Muchas veces se disfraza la murmuración con capa de celo y caridad

Ni podrá jamás excusar la detracción en la presencia del Dios de la justicia, la exterior apariencia de celo y caridad con que muchas veces pretende honestarse entre los hombres. ¡Ah!, ¿cómo el Señor podrá jamás admitir en su presencia la falsedad y el dolo? Muchos, ocultando en su corazón un odio mortal hacia su hermano y un ardiente deseo de desacreditarle, llegan a otro con demostraciones de compasión y de celo. Ciertamente, señor, dicen, me llega al alma lo que veo en N.: entra con frecuencia en una casa de sospecha, comercia injustamente. Vos sois su amigo, os lo digo con vivos deseos de su enmienda. ¡Oh, injusto! ¡Oh, traidor! Con palabras artificiosas ¿pretendes la ruina de tu hermano?, con apariencia de abeja codiciosa que quiere comunicar sus dulces y sabrosas impresiones, ¿eres una desapiadada y cruel avispa que sólo pretende picar, ofender y desgarrar al objeto de su odio? El sonido y eco de vuestras palabras es semejante al de un hombre lleno de verdadera caridad, que con cristiano celo viene a corregir las faltas de su prójimo; pero este eco y sonido de avispa semejante al de la abeja es muy contrario en sus efectos y principios. Vuestra intención es dañada, vuestro corazón no puede ocultarse al que registra y penetra los corazones de los hombres.

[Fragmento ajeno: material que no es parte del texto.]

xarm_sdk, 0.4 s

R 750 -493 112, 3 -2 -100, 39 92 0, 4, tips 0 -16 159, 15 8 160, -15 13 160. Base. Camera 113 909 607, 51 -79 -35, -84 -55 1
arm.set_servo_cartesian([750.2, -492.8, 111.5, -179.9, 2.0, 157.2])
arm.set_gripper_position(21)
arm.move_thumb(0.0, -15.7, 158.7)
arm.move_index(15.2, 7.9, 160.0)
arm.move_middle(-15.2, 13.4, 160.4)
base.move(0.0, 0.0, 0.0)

Artificios con que se ponderan y aumentan las faltas del prójimo

Cuando los escribas y fariseos quisieron acriminar con Jesucristo la falta que cometían sus discípulos en no lavar sus manos antes de comer, según la costumbre de los judíos; juntaron el consejo de los ancianos, que adornados de las vestiduras pontificales, con paso grave y en apariencias de gran seriedad y misterio, se acercan al Señor y le dicen: “¿Por qué tus discípulos traspasan las tradiciones de nuestros ancianos?” Cada una de estas palabras encerraba grandes ponderaciones del pretendido delito de los discípulos de Jesús. ¿Por qué tus discípulos?, como si dijeran: Estos que han abrazado tu doctrina, que siguen tus máximas, y quieren distinguirse en el concepto del pueblo por la pureza de sus costumbres y fiel observancia de la ley, estos que reprehenden nuestros descuidos y nos arguyen de irreligiosos, estos que deben ser tanto más perfectos cuanto más separados del mundo y de sus errores, traspasan las tradiciones de los antiguos. Se juzgaría al oírles que habían dado al traste con toda la ley y los profetas, y violado las más sagradas y venerables costumbres de la sinagoga. Sin embargo, todo su delito era la omisión de una vana y supersticiosa ceremonia. Pero esta es la costumbre de los malignos detractores y calumniadores de la conducta del prójimo. Ostentan religiosidad y ardiente celo por la observancia de la ley, y se valen de vanas y pomposas exterioridades para acriminar sus defectos, aunque sean leves y tal vez imaginarios. Pero el Señor los recibe con semblante airado, y con otra pregunta los confunde, los avergüenza, los arroja de sí con ignominia. Conocía bien, el sapientísimo Salvador, la de aquellos malvados. Sus deseos se ordenaban a desacreditar la conducta de sus discípulos, y aún su doctrina misma. Sus lenguas eran agudas navajas, llenas de dolo y de malicia. No las movía la caridad, sino la envidia, el odio y la iniquidad.
De este modo usaron los maestros de la ley para preocupar el ánimo de Pilatos contra Jesucristo y obligarle, como dice san León, a que le condenase a muerte. Prenden al Señor y llevan con gran estruendo y aparato, entre multitud de alguaciles y soldados, presiden la comitiva los pontífices y sacerdotes, con las vestiduras de sus dignidades, y entran con gran alboroto y estruendo en el pretorio. Preguntándoles el presidente de qué delitos acusaban al Señor, se dan por ofendidos, diciendo: No vendríamos a comprometer los respetos de nuestra dignidad entregándote este hombre sino estuviéramos ciertos de que es un malhechor. Así ostentan celo, religiosidad y pompa para echar un velo sobre los ojos de Pilatos, y hacerle ver la iniquidad donde verdaderamente no había sino santidad e inocencia. Pues a esta manera en las mordaces conversaciones del mundo se ostentan celo, amor a la virtud y otras señales exteriores de sinceridad, para acriminar los defectos del prójimo y hacer ver los enormes delitos en donde, a lo más, hay una ligera omisión.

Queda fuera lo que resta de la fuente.